[WikiEN-l] An expert's perspective - Tim Bray on editing the XML article
Abd ul-Rahman Lomax
abd at lomaxdesign.com
Fri Aug 14 01:25:34 UTC 2009
At 08:32 PM 8/13/2009, you wrote:
>Just the opposite.
>We want experts to edit the controversial bits.
>Do you really want a swarm of amateurs who have little-to-no basis in
>the field being the sole people editing the most contentious portions?
>That just sounds upside-down to me.
Yes, I understand. But isn't this a rather extreme view? I.e., this
assumes that no sensible editors are involved, only experts and
no-nothings. "Swarm of amateurs" is the Wikipedia community. If you
are a professional, you have a kind of conflict of interest.
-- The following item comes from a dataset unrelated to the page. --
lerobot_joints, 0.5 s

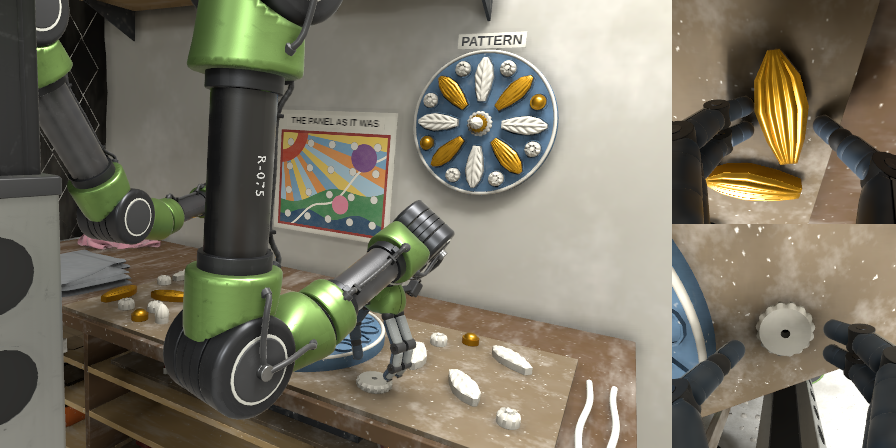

Here is the point. If an expert can't explain the subject to other
editors who are not experts, how in the world are they going to
explain it in the article?
What we absolutely *need* experts for is to check articles. You
cannot write good articles just by looking stuff up in sources.
I'm not suggesting that experts not edit articles at all, but that
when there is conflict, it should be resolved by non-experts, judging
the evidence as presented by experts (who may have conflicting POVs),
following the sources provided. It gets dangerous when an expert is
assumed to know better than others, because, in fact, we don't know
who the experts really are, and experts can have serious biases. They
may indeed know better, but may, very often, present the evidence
that shows what they believe, and not contrary evidence, I've seen it
too many times. There are some experts who are much more neutral than
that, but we can't depend on that, it's actually unusual.